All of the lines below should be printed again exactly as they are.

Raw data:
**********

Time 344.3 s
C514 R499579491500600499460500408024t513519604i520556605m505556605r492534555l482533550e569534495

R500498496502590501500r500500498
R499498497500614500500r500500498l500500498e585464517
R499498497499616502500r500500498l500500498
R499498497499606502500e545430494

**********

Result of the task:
Time 344.3 s
C514 R499579491500600499460500408024t513519604i520556605m505556605r492534555l482533550e569534495

R500498496502590501500r500500498
R499498497500614500500r500500498l500500498e585464517
R499498497499616502500r500500498l500500498
R499498497499606502500e545430494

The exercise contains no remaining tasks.